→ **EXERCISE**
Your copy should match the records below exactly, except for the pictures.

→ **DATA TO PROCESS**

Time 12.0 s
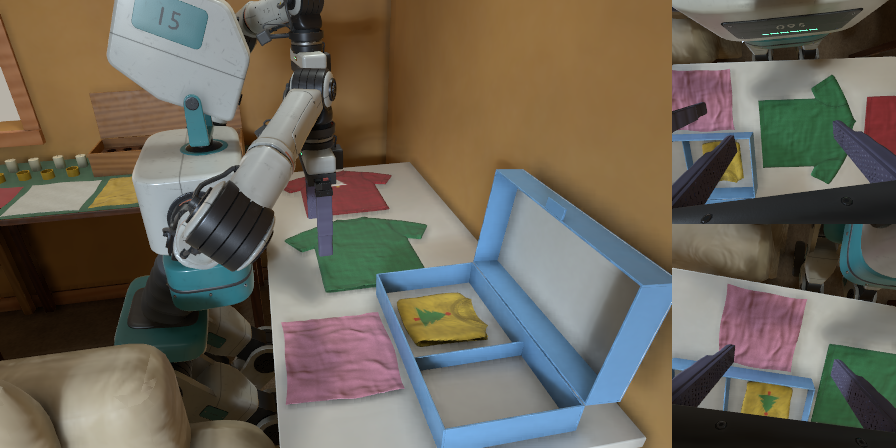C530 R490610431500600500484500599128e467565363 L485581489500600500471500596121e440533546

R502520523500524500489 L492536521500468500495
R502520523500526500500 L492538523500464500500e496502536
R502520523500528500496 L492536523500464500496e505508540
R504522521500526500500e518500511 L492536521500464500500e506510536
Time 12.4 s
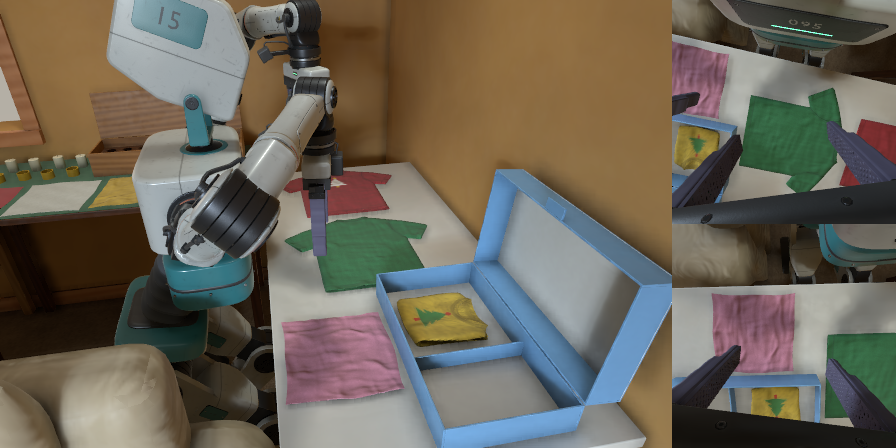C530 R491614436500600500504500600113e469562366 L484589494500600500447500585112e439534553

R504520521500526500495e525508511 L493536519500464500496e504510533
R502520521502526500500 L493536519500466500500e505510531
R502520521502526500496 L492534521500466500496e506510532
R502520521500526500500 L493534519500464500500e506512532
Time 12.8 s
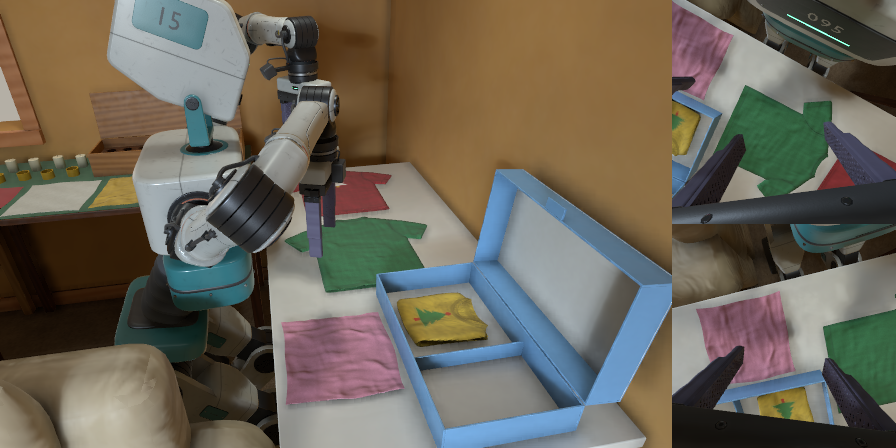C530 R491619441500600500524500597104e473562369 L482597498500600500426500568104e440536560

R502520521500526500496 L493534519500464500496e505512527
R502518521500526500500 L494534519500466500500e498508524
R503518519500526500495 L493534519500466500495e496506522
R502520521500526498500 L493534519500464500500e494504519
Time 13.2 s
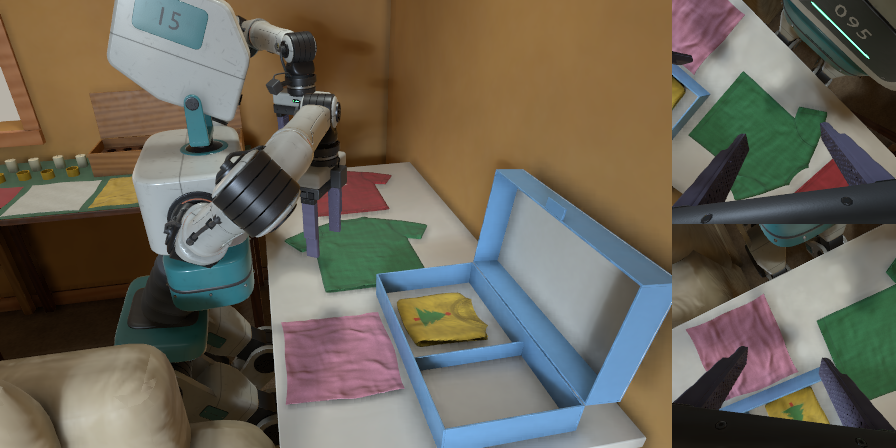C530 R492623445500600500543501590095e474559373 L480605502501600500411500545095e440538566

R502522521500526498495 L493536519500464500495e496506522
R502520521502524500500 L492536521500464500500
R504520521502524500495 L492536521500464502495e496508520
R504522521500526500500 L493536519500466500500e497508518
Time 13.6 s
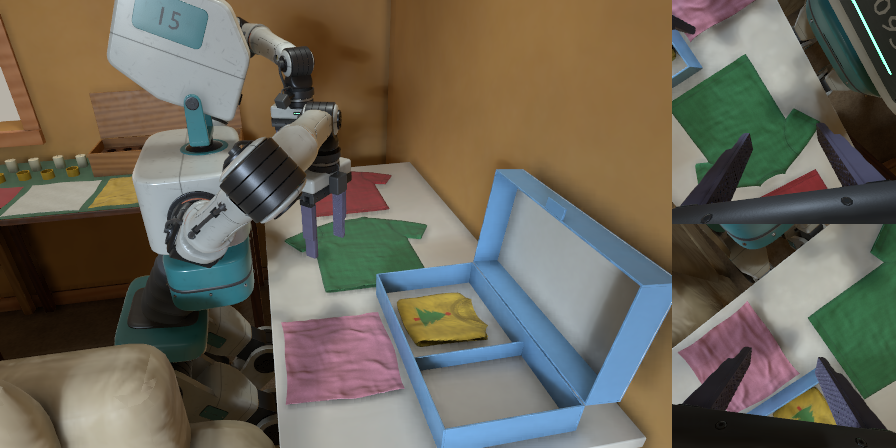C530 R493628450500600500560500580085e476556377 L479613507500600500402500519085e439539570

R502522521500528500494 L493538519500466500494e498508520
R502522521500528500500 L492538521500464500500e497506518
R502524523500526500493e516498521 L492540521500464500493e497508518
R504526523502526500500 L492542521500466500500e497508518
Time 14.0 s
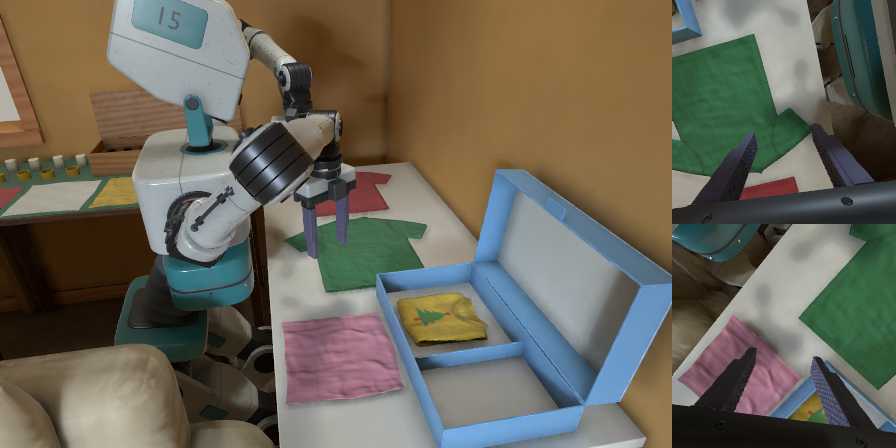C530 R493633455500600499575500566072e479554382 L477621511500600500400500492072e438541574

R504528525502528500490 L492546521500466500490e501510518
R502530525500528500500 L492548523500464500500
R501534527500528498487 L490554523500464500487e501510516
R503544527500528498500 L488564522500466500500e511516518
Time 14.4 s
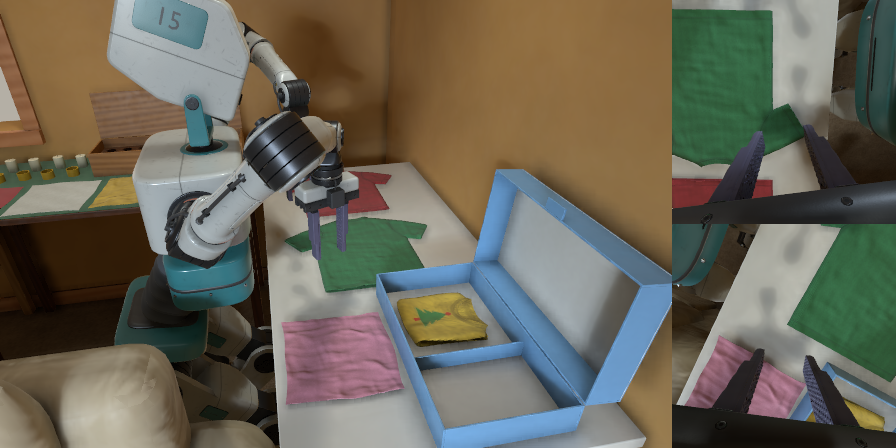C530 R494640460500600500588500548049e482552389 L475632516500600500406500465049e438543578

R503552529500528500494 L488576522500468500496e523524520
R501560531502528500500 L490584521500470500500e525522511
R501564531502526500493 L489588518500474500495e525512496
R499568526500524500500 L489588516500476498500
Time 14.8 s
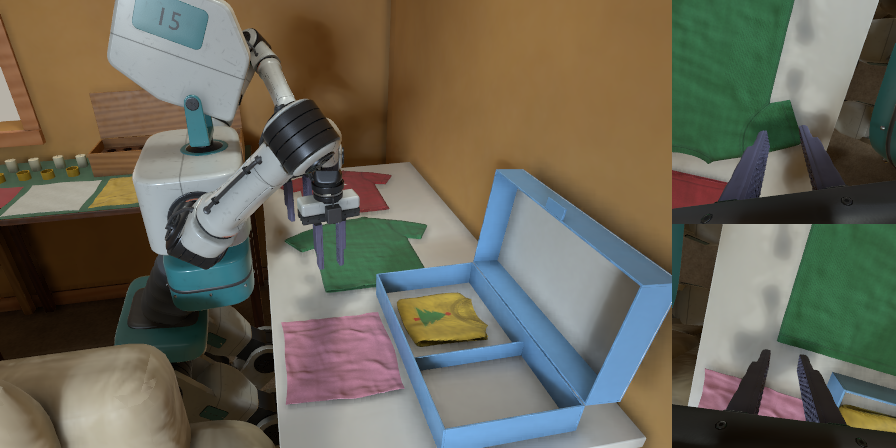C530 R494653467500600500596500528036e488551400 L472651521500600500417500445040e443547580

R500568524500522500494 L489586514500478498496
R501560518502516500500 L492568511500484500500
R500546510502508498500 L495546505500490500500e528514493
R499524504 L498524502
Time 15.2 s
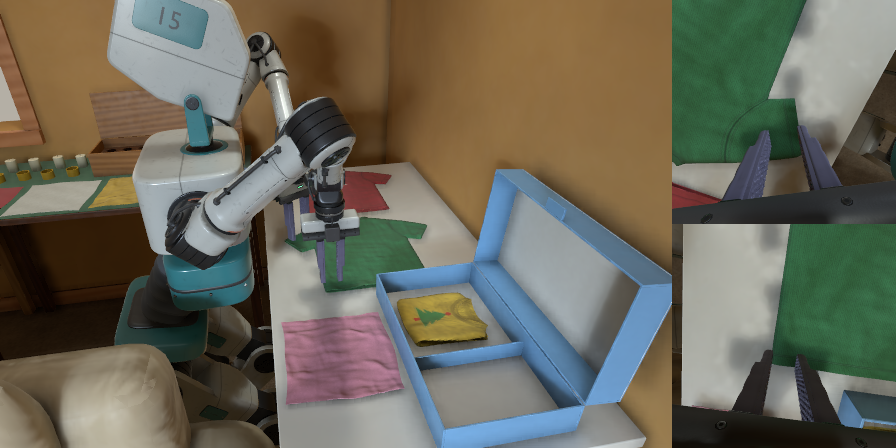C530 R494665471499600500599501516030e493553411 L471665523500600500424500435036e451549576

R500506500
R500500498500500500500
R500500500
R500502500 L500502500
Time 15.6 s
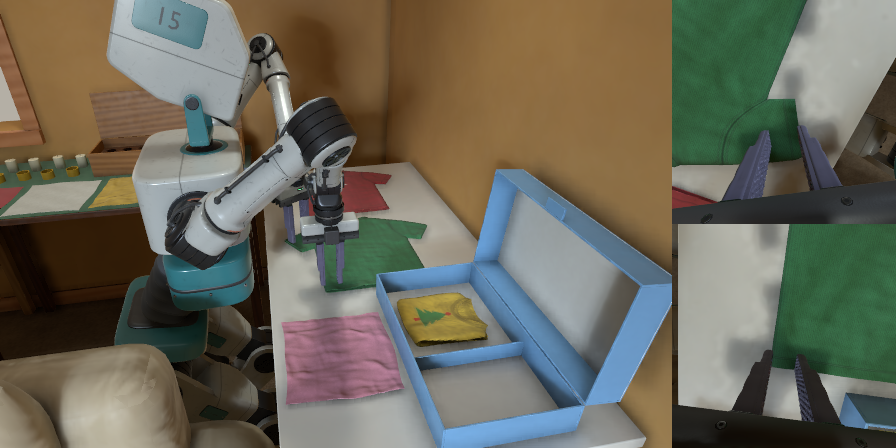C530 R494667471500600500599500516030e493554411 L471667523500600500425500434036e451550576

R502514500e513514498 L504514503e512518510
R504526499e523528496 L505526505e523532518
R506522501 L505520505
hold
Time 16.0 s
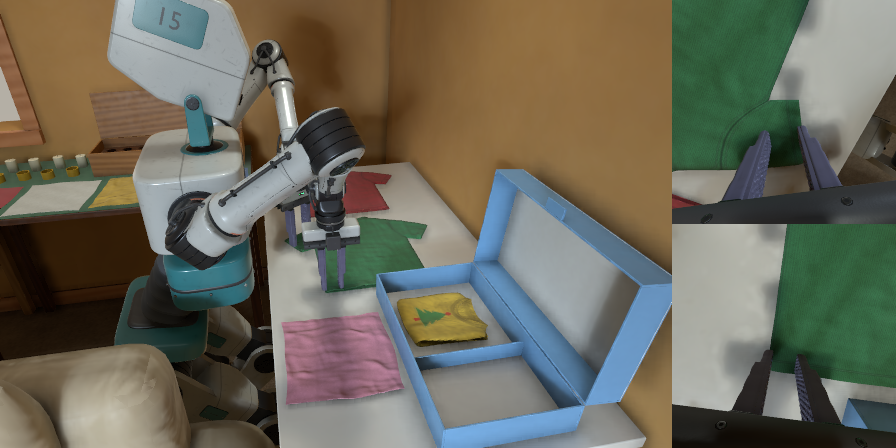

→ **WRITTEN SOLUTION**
Time 12.0 s
C530 R490610431500600500484500599128e467565363 L485581489500600500471500596121e440533546

R502520523500524500489 L492536521500468500495
R502520523500526500500 L492538523500464500500e496502536
R502520523500528500496 L492536523500464500496e505508540
R504522521500526500500e518500511 L492536521500464500500e506510536
Time 12.4 s
C530 R491614436500600500504500600113e469562366 L484589494500600500447500585112e439534553

R504520521500526500495e525508511 L493536519500464500496e504510533
R502520521502526500500 L493536519500466500500e505510531
R502520521502526500496 L492534521500466500496e506510532
R502520521500526500500 L493534519500464500500e506512532
Time 12.8 s
C530 R491619441500600500524500597104e473562369 L482597498500600500426500568104e440536560

R502520521500526500496 L493534519500464500496e505512527
R502518521500526500500 L494534519500466500500e498508524
R503518519500526500495 L493534519500466500495e496506522
R502520521500526498500 L493534519500464500500e494504519
Time 13.2 s
C530 R492623445500600500543501590095e474559373 L480605502501600500411500545095e440538566

R502522521500526498495 L493536519500464500495e496506522
R502520521502524500500 L492536521500464500500
R504520521502524500495 L492536521500464502495e496508520
R504522521500526500500 L493536519500466500500e497508518
Time 13.6 s
C530 R493628450500600500560500580085e476556377 L479613507500600500402500519085e439539570

R502522521500528500494 L493538519500466500494e498508520
R502522521500528500500 L492538521500464500500e497506518
R502524523500526500493e516498521 L492540521500464500493e497508518
R504526523502526500500 L492542521500466500500e497508518
Time 14.0 s
C530 R493633455500600499575500566072e479554382 L477621511500600500400500492072e438541574

R504528525502528500490 L492546521500466500490e501510518
R502530525500528500500 L492548523500464500500
R501534527500528498487 L490554523500464500487e501510516
R503544527500528498500 L488564522500466500500e511516518
Time 14.4 s
C530 R494640460500600500588500548049e482552389 L475632516500600500406500465049e438543578

R503552529500528500494 L488576522500468500496e523524520
R501560531502528500500 L490584521500470500500e525522511
R501564531502526500493 L489588518500474500495e525512496
R499568526500524500500 L489588516500476498500
Time 14.8 s
C530 R494653467500600500596500528036e488551400 L472651521500600500417500445040e443547580

R500568524500522500494 L489586514500478498496
R501560518502516500500 L492568511500484500500
R500546510502508498500 L495546505500490500500e528514493
R499524504 L498524502
Time 15.2 s
C530 R494665471499600500599501516030e493553411 L471665523500600500424500435036e451549576

R500506500
R500500498500500500500
R500500500
R500502500 L500502500
Time 15.6 s
C530 R494667471500600500599500516030e493554411 L471667523500600500425500434036e451550576

R502514500e513514498 L504514503e512518510
R504526499e523528496 L505526505e523532518
R506522501 L505520505
hold
Time 16.0 s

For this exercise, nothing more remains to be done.